El hombre se llevó la mano tatuada a la garganta y agarró el tubo que entraba en su boca.
—No, eso se tiene que quedar ahí. —Cuando ella se inclinó para retirarle la mano, el hombre alejó el brazo todo lo que pudo—. Así está mejor. Por favor, no me obligues a inmovilizarte.
El hombre abrió los ojos de manera desorbitada a causa del terror, mientras su cuerpo comenzó a agitarse sobre la cama. Sus labios comenzaron a apretar el tubo que entraba por su garganta como si estuviera sollozando y Jane se conmovió al ver esa reacción de pánico. Había algo animal en la desesperación del paciente, algo que le recordaba a la manera como lo miraría a uno un lobo que ha quedado atrapado en una trampa: «Ayúdame y así tal vez no te mate después de que me liberes».
Ella le puso una mano sobre el hombro.
—Está bien. No es necesario tomar medidas tan extremas. Pero necesitamos ese tubo.
En ese momento se abrió la puerta de la habitación y Jane se quedó paralizada.
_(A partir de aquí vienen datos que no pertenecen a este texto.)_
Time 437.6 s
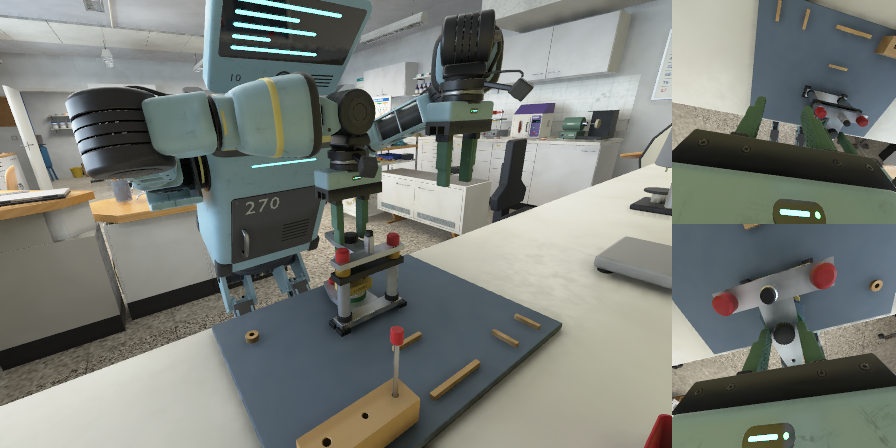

Los dos hombres que entraron iban vestidos con ropa de cuero negro y parecían de los que siempre llevan armas escondidas. Uno era probablemente el rubio más grande y despampanante que ella había visto en su vida. El otro le inspiró miedo. Llevaba una gorra de los Red Sox que le tapaba media cara e irradiaba un horrible aire de maldad. Jane no podía ver bien sus rasgos, pero a juzgar por su extrema palidez, debía estar enfermo.
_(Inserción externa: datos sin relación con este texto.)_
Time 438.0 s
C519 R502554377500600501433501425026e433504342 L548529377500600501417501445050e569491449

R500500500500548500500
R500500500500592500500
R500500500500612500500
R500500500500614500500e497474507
Al ver a aquel par de personajes, lo primero que Jane pensó era que habían venido por su paciente y no precisamente a traerle flores y animarlo.
Su segundo pensamiento fue que necesitaba llamar a seguridad, de inmediato.
—Fuera de aquí —ordenó Jane—. Inmediatamente.
El tipo con la gorra de los Red Sox la ignoró y se acercó de inmediato a la cama. Tan pronto como él y el paciente establecieron contacto visual, el de la gorra estiró el brazo y se agarraron de la mano.
—Pensé que te había perdido, maldito hijo de puta —dijo con voz ronca el Red Sox.
El paciente entrecerró los ojos como si estuviera tratando de comunicarse. Luego simplemente movió la cabeza de un lado a otro de la almohada.
—Vamos a llevarte a casa, ¿vale?
Al ver que el paciente asentía con la cabeza, Jane ya no se molestó en seguir pidiéndoles que se marcharan. Se abalanzó sobre el botón de llamada, que indicaba que había una emergencia cardiaca y atraería a la habitación a la mitad del equipo que estaba en el piso.
Pero no llegó.
El amigo del Red Sox, el rubio despampanante, se movió tan rápido que ella no alcanzó a verlo. En un momento estaba junto a la puerta y al instante siguiente la había agarrado por detrás y la había levantado del suelo hasta que los pies le quedaron colgando. Cuando ella comenzó a gritar, el hombre le puso una mano sobre la boca y la sometió con tanta facilidad como si fuera una chiquilla en medio de una rabieta.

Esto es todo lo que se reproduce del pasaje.